What is it? Cygwin is a Linux-like environment for Windows. It consists of a DLL ( cygwin1. dll ), which acts as an emulation layer providing substantial POSIX (Portable Operating System Interface) system call functionality, and a collection of tools, which provide a Linux look and feel.
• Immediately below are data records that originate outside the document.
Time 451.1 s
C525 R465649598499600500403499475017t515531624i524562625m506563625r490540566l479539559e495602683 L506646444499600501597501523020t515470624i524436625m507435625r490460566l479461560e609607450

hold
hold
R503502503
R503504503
As matzeri pointed out, cygrunsrv is the cygwin tool when it comes to running cygwin binaries as a service under Windows. It serves both as a wrapper (that does the Windows specific service API and event handling) as well as a tool to install, remove, start and stop services (this can still be done with the sc utility like
sc start <servicename>
).
To install a service (I) do:
cygrunsrv.exe -I windrbdlog -p /cygdrive/c/windrbd/usr/sbin/windrbd.exe \
-a log-server \
-1 /cygdrive/c/windrbd/windrbd-kernel.log \
-2 /cygdrive/c/windrbd/windrbd-kernel.log
where windrbdlog is the Windows name of the service, /cygdrive ... is the full path to the cygwin application (no need to code any Windows Service API calls there, it's just a Cygwin/POSIX executable), log-server is the argument to the binary (so what is being started is windrbd log-server) and -1 and -2 are rediects for stdout and stderr. Exactly what I need, thanks to matzeri for pointing me to cygrunsrv.